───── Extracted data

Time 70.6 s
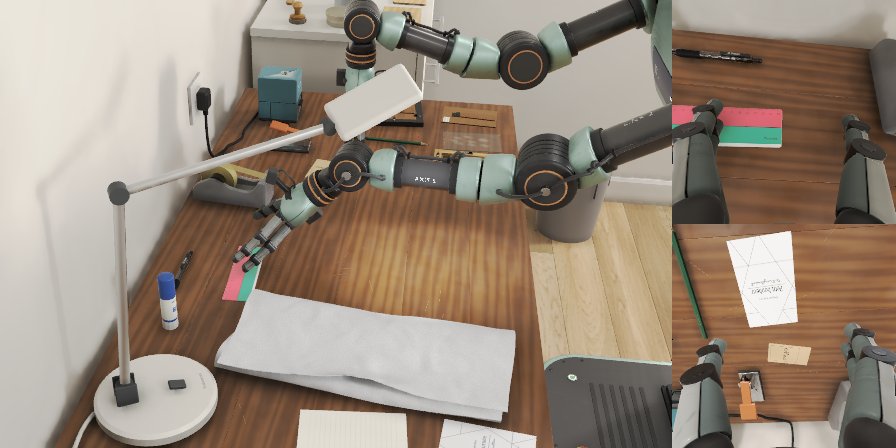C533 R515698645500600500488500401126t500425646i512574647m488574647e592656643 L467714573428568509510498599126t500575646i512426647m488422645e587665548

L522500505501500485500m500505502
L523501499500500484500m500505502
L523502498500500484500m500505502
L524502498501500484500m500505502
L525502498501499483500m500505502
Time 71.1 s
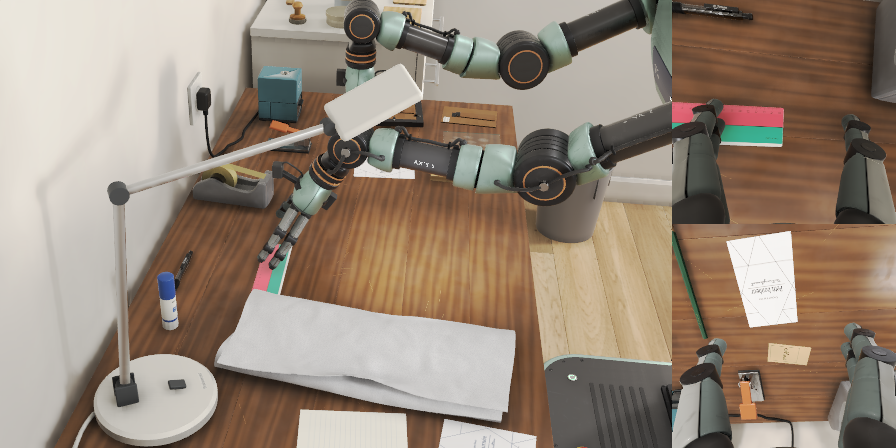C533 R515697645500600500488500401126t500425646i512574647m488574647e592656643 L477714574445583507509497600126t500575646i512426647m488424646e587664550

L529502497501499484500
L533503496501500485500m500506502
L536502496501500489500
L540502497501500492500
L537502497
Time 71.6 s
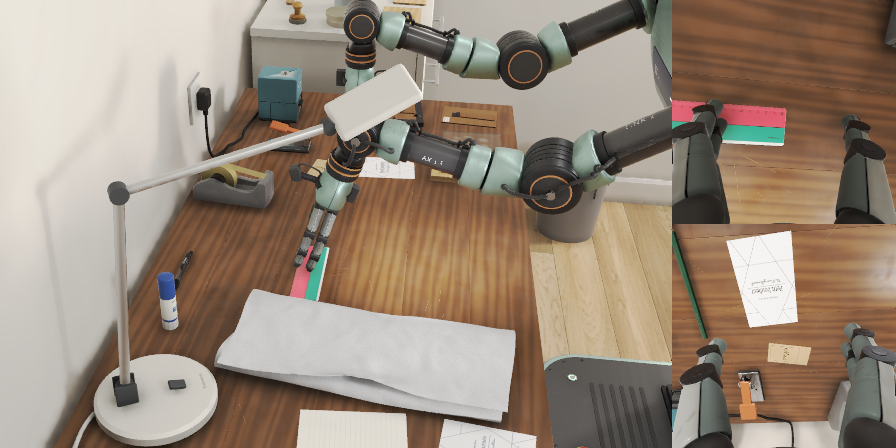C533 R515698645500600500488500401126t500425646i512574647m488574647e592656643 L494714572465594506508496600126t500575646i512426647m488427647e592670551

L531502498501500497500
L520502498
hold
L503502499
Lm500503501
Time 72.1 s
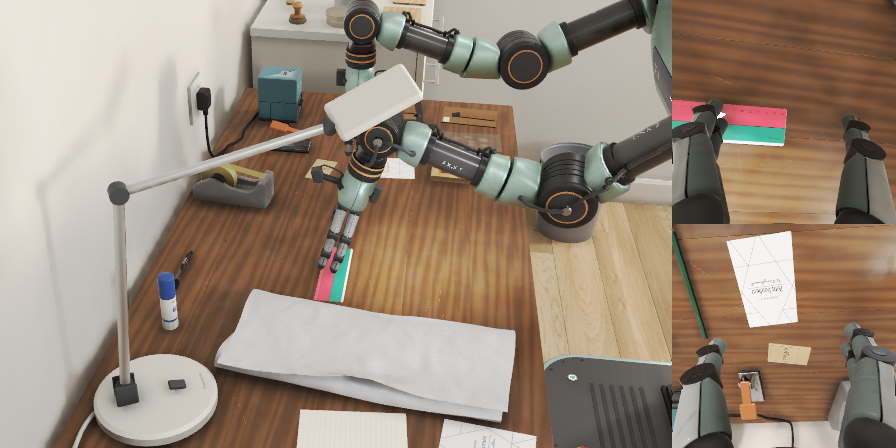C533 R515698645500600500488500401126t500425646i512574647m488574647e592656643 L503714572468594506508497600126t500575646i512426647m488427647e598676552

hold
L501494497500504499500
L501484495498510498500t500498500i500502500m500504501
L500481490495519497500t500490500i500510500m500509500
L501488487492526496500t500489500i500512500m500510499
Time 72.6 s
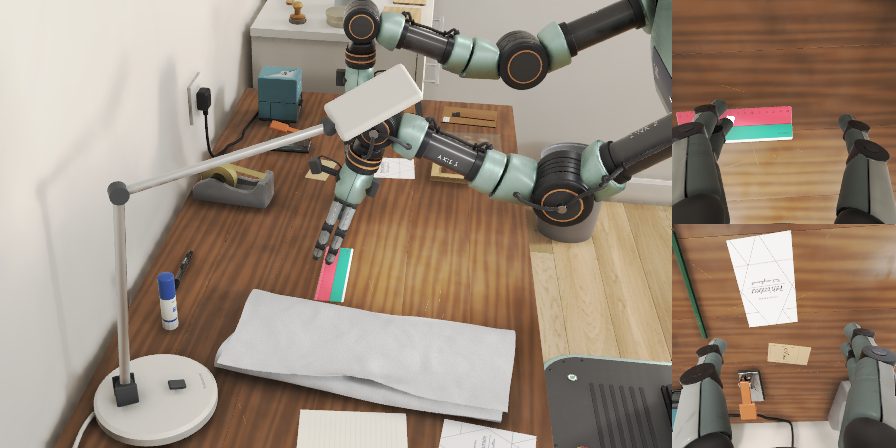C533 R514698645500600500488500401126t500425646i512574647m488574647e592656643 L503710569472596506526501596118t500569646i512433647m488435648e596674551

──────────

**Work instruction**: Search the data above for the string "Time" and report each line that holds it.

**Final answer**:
Time 70.6 s
Time 71.1 s
Time 71.6 s
Time 72.1 s
Time 72.6 s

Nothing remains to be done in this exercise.